Coca-Cola’s first-quarter profit has fallen nearly eight per cent as the world’s biggest beverage maker faced a stronger dollar and sold less soda.
But the company sold more of its non-carbonated drinks worldwide, and its earnings matched expectations.
The Atlanta-based company says global sales volume rose two per cent. In its flagship North American market, soda volume slipped 1 per cent as the company raised prices.
Coca-Cola, which also makes drinks including Sprite and Powerade, has been under pressure to deliver stronger results, particularly back at home where Americans have been cutting back on soda for years.
The company isn’t alone in its struggles to boost soda sales. PepsiCo, which reports its earnings on Thursday, has seen even steeper declines in its soda business despite stepped-up marketing, including sponsorship of the Super Bowl half-time show.
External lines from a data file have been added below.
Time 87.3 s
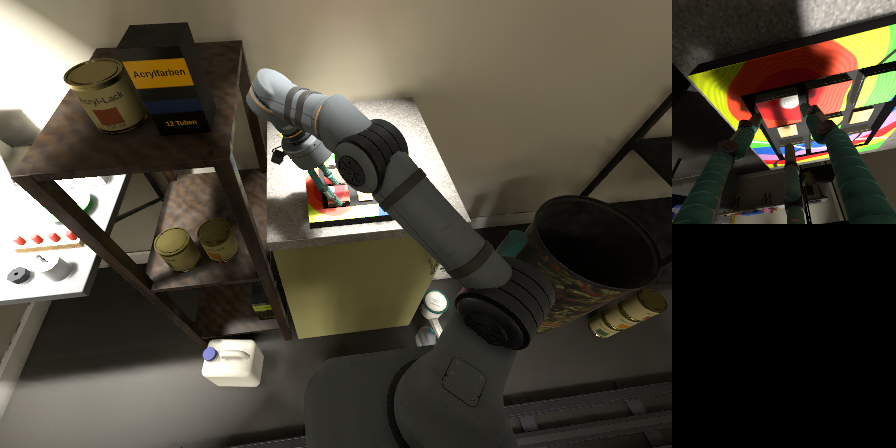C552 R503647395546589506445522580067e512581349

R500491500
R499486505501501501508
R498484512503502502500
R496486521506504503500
Both companies sell a wide array of beverages, including sports drinks, bottled water and orange juice. But sodas remain a big part of their businesses, and they’re scrambling to figure out ways to stop the declines.
To boost sales, the company plans slash costs and put the savings into marketing in the year ahead. It also introduced a version of its namesake soda sweetened with a mix of stevia and sugar in Argentina, with plans to eventually introduce the drink elsewhere.
For the quarter ended March 28, net income fell to $US1.62 billion ($A1.73 billion), or 36 US cents per share. That compares with net income of $US1.77 billion, or 39 US cents per share a year ago.
Excluding one-time items, net income totalled 44 US cents per share, matching analyst expectations.
Revenue fell four per cent to $US10.58 billion. Analysts expected $US10.5 billion. Companies like Coca-Cola that do a large portion of their business overseas take a hit to revenue when the dollar is strong, because foreign currencies convert back into fewer dollars.